Same as lapply, but outputs a vector instead of a list. Count the number of distinct values in each column of a data frame and return a vector: sapply(df, function(x){length(unique(x))}).
mapply

“m” for multivariate.

Same as lapply, but instead of looping through each item in a single vector/list, it loops through each item of multiple vectors/lists in tandem. Runs a command on the first item in vector1 and vector2, then second item of vector1 and vector2, etc. Therefore the two vectors or lists have to be of the same length.
apply Unlike the other functions. It works on the “margins” of a matrix or data frame. Think of totals row and totals column in an Excel table. Calculate the mean of each column in a matrix or numeric data frame.
tapply

“t” for table I guess? Because the output is a table?

Essentially performs PivotTable summaries. But I strongly prefer dplyr functions over `tapply()` for practically all cases. Just use dplyr 🙂

Picking between lapply vs sapply vs mapply

In deciding which of these to use, you need to understand the function you wish to run iteratively. That function will dictate what kind of input is needed and the kind of output it returns.

If the output of the function is a single value, then the lapply/sapply/mapply will return N values; in which case the output might be best stored in a vector. For example, mean() returns the mean of a vector of numbers — output is a single value. So running any of the apply functions will return N means.

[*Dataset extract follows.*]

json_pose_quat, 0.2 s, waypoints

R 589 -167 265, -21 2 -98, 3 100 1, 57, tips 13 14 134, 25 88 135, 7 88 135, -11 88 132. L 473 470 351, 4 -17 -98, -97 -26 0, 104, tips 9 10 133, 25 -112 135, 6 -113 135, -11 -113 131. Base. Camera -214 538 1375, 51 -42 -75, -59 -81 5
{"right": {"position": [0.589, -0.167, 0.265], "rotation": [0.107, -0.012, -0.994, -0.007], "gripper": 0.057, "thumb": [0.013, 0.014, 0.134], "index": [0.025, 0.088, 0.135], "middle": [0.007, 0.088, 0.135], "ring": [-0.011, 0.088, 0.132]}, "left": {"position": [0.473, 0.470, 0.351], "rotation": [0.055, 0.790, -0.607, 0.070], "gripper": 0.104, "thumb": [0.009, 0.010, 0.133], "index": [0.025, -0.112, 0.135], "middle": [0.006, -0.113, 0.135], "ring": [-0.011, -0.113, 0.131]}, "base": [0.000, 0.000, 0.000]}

But if the output of the function is a vector, list, dataframe, etc, then you’ll end up with N of those, in which case you will likely need a list output. For example, the output of runif(Y) is a vector of Y values; if Y is greater than 1 and you want to run this multiple times, you’ll end up with N vectors each of length Y. So you can store that as a list (or a dataframe).

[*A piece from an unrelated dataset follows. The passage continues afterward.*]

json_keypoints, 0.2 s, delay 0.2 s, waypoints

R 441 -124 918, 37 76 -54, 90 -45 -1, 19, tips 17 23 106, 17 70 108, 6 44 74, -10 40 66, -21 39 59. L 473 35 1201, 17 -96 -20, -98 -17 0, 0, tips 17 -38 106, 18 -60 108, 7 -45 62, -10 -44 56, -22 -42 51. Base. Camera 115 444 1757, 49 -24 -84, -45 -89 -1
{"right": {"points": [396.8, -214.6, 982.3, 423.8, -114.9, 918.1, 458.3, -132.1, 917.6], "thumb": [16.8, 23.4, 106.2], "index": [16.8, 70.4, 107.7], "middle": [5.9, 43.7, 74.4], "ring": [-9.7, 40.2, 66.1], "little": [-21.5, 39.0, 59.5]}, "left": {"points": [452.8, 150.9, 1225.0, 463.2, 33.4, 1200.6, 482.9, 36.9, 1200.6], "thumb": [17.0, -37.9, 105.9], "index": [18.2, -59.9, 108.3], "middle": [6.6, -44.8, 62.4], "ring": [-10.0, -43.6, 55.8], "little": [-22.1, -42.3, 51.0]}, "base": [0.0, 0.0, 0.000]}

Below are the function structures:

> str(lapply)
function (X, FUN, ...)

> str(sapply)
function (X, FUN, ..., simplify = TRUE, USE.NAMES = TRUE)

> str(mapply)
function (FUN, ..., MoreArgs = NULL, SIMPLIFY = TRUE, USE.NAMES = TRUE)  

> str(apply)
function (X, MARGIN, FUN, ...)  

X represents the input that we are looping over. FUN represents the function we are running iteratively. In the case of apply(), MARGIN represents whether we want to execute on columns (2) or rows (1).

Notice that mapply() does not have an X input because that function can take on any number of objects to loop over. That is represented by the ... in the function definition.

Functions to run

We can apply a function that is already defined, or create a function “on the fly” (aka anonymous function). Here we go over both scenarios:

Applying predefined functions

Let’s say we have a simple list of numeric vectors, list_a:

> list_a
[[1]]
 [1]  1  2  3  4  5  6  7  8  9 10

[[2]]
[1] 0.3992223 0.9515923 0.5431508 0.7627956 0.5508387

[[3]]
 [1] 0 0 0 0 0 1 1 0 0 0

The list has three vectors, and we want to calculate the mean of each vector. Since we are dealing with just one input (list_a), and it’s a list, we’ll use either lapply() or sapply():

> lapply(list_a, mean)
[[1]]
[1] 5.5

[[2]]
[1] 0.6415199

[[3]]
[1] 0.2

> sapply(list_a, mean)
[1] 5.5000000 0.6415199 0.2000000

lapply() returns a list of three items, each representing the mean of the corresponding vector; sapply() returns the same result, but coerces it to a vector for convenience.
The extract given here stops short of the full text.